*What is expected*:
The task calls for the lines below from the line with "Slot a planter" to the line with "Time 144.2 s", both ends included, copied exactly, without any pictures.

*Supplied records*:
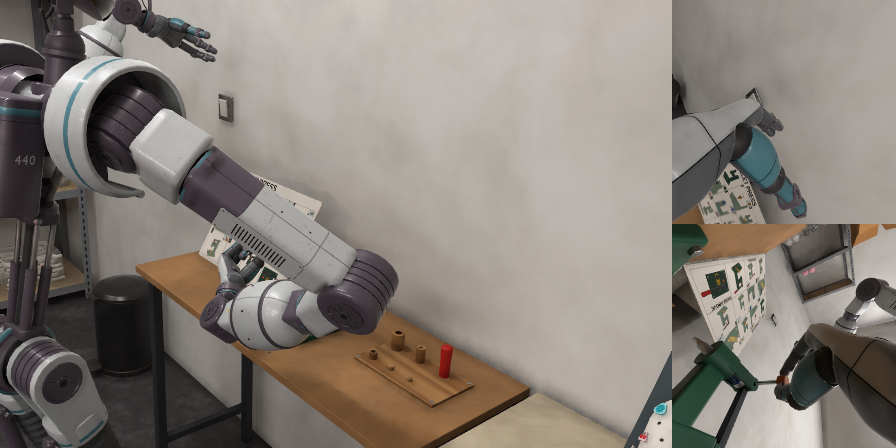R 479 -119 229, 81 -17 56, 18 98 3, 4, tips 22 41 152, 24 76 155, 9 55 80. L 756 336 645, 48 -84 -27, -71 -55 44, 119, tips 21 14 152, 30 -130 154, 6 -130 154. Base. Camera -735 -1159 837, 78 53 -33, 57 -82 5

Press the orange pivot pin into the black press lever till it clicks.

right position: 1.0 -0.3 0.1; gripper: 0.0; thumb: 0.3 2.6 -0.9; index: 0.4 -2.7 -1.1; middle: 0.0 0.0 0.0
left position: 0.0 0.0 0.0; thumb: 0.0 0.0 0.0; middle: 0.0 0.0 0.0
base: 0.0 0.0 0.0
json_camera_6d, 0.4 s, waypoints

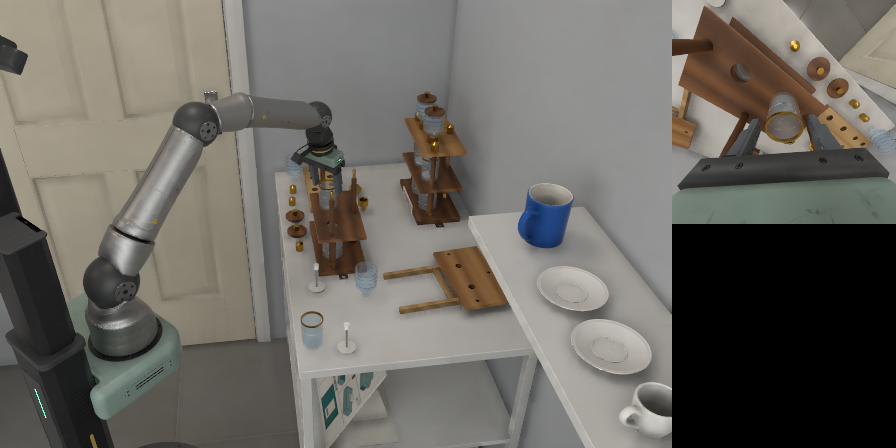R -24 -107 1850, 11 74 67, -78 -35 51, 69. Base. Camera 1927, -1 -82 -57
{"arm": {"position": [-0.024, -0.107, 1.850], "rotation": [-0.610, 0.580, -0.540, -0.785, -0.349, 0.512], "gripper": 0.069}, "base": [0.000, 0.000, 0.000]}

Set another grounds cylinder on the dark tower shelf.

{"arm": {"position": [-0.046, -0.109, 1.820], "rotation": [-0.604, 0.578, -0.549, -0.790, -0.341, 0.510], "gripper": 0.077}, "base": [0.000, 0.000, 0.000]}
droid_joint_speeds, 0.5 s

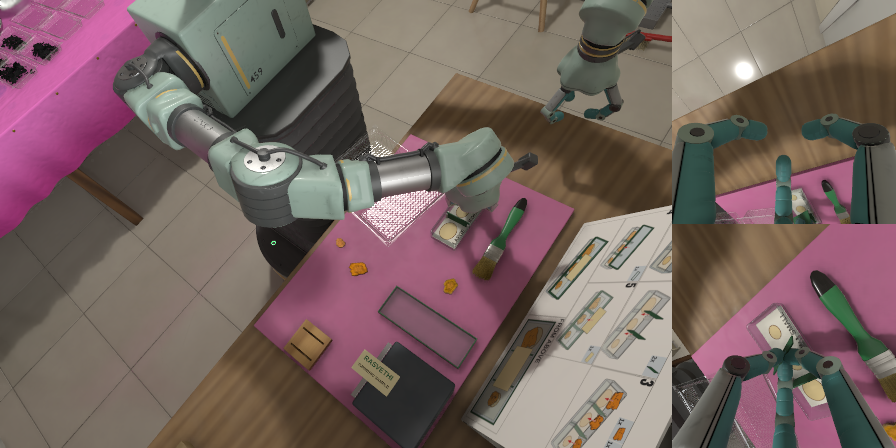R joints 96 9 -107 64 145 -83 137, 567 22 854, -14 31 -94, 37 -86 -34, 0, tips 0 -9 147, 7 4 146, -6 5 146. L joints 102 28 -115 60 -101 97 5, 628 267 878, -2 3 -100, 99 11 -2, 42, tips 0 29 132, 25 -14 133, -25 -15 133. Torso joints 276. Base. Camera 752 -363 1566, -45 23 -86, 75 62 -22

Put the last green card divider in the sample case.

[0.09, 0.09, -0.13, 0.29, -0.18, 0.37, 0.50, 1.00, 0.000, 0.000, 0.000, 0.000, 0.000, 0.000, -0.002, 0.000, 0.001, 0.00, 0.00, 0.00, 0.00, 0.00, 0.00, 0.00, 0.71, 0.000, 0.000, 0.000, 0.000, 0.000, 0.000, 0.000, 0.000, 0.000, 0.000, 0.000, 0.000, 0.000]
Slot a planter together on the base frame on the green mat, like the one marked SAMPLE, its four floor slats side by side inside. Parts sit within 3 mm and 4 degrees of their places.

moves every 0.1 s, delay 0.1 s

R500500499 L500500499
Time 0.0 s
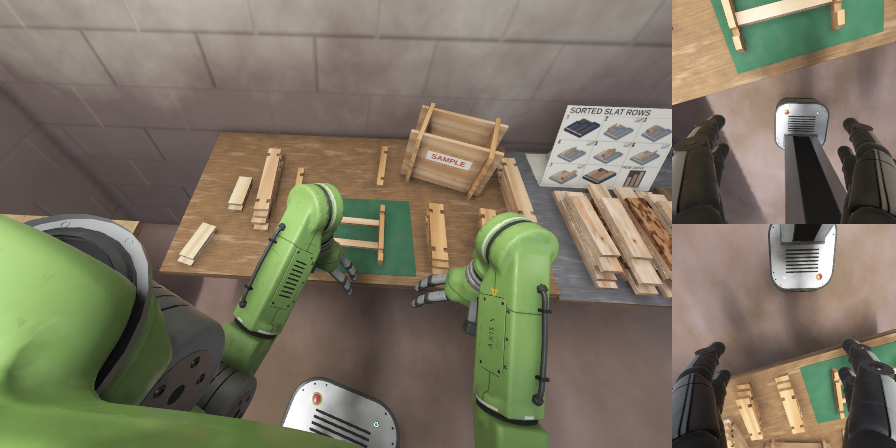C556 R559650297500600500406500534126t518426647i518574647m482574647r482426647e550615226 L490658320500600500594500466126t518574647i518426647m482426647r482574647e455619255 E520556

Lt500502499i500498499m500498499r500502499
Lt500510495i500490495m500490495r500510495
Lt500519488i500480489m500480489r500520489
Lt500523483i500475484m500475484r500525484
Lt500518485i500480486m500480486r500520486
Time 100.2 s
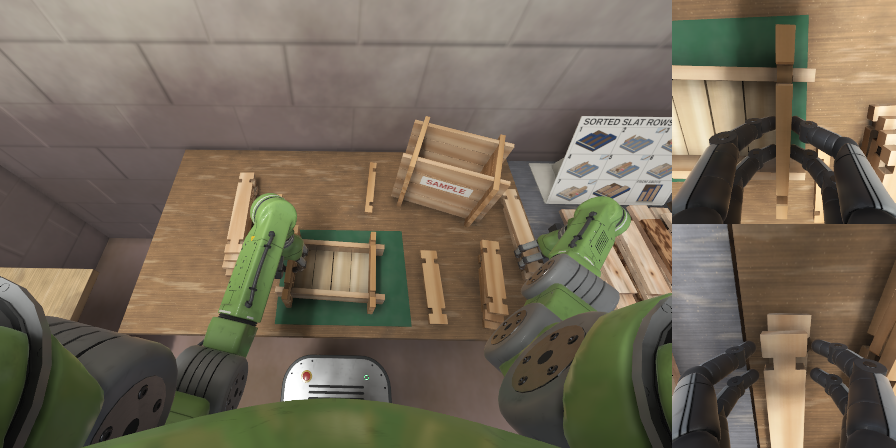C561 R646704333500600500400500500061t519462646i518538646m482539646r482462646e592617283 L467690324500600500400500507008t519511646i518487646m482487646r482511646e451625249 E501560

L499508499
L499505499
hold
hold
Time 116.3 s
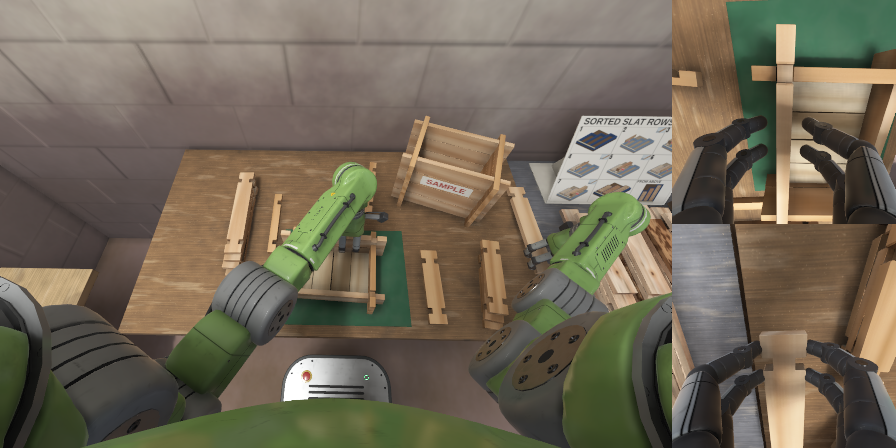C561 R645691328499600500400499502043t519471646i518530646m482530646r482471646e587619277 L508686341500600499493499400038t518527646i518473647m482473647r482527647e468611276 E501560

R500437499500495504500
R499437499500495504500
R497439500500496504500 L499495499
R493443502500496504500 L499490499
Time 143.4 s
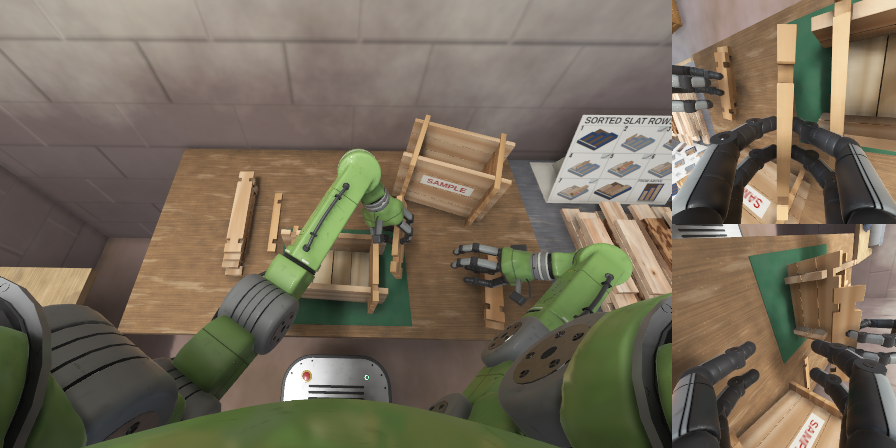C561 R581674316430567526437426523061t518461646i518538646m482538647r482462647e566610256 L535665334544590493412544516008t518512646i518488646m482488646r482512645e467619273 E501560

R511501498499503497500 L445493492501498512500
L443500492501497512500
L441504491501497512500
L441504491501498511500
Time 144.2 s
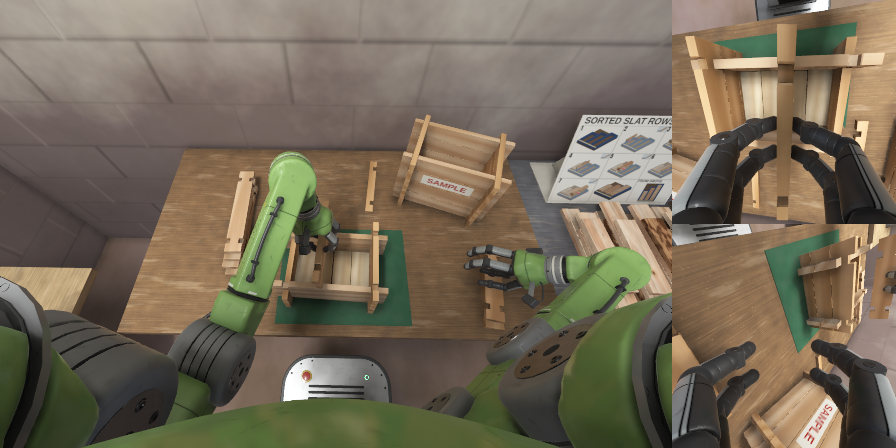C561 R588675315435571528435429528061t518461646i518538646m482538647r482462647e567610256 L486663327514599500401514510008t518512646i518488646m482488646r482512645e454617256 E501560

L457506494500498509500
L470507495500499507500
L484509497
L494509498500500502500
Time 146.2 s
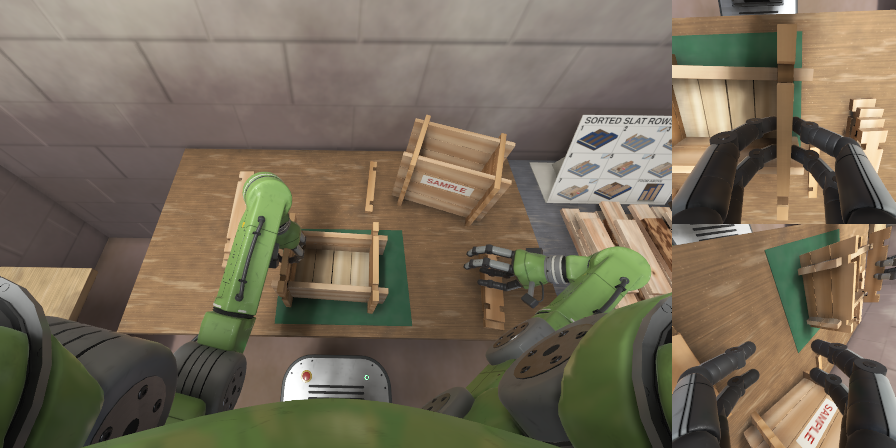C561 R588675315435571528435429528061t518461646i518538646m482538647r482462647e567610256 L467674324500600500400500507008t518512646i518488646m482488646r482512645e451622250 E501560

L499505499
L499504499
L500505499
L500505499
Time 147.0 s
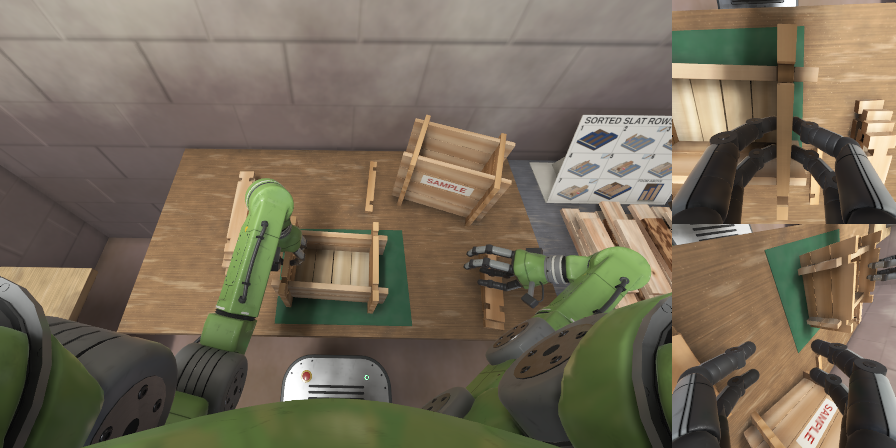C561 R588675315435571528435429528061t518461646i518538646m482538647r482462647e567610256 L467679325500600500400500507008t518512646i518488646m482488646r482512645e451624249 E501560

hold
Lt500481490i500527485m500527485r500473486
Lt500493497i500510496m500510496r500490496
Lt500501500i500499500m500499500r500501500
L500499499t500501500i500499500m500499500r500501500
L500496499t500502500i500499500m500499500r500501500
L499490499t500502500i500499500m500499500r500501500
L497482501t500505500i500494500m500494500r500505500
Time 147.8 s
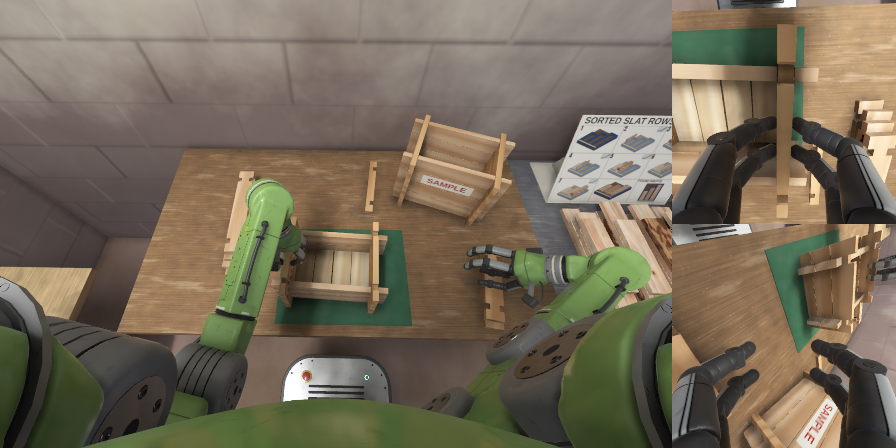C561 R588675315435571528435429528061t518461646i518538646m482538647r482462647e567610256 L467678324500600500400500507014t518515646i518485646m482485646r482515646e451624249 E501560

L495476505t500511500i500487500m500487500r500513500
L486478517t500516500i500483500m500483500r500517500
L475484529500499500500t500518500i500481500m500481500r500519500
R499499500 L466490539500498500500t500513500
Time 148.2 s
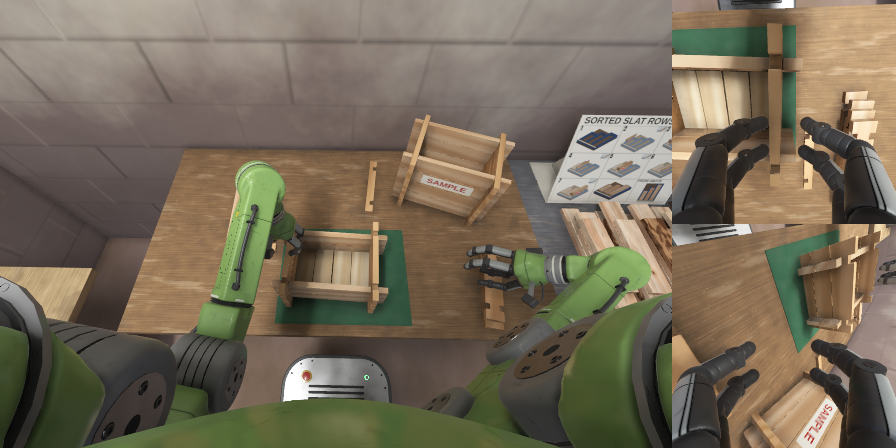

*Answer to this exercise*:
Slot a planter together on the base frame on the green mat, like the one marked SAMPLE, its four floor slats side by side inside. Parts sit within 3 mm and 4 degrees of their places.

moves every 0.1 s, delay 0.1 s

R500500499 L500500499
Time 0.0 s
C556 R559650297500600500406500534126t518426647i518574647m482574647r482426647e550615226 L490658320500600500594500466126t518574647i518426647m482426647r482574647e455619255 E520556

Lt500502499i500498499m500498499r500502499
Lt500510495i500490495m500490495r500510495
Lt500519488i500480489m500480489r500520489
Lt500523483i500475484m500475484r500525484
Lt500518485i500480486m500480486r500520486
Time 100.2 s
C561 R646704333500600500400500500061t519462646i518538646m482539646r482462646e592617283 L467690324500600500400500507008t519511646i518487646m482487646r482511646e451625249 E501560

L499508499
L499505499
hold
hold
Time 116.3 s
C561 R645691328499600500400499502043t519471646i518530646m482530646r482471646e587619277 L508686341500600499493499400038t518527646i518473647m482473647r482527647e468611276 E501560

R500437499500495504500
R499437499500495504500
R497439500500496504500 L499495499
R493443502500496504500 L499490499
Time 143.4 s
C561 R581674316430567526437426523061t518461646i518538646m482538647r482462647e566610256 L535665334544590493412544516008t518512646i518488646m482488646r482512645e467619273 E501560

R511501498499503497500 L445493492501498512500
L443500492501497512500
L441504491501497512500
L441504491501498511500
Time 144.2 s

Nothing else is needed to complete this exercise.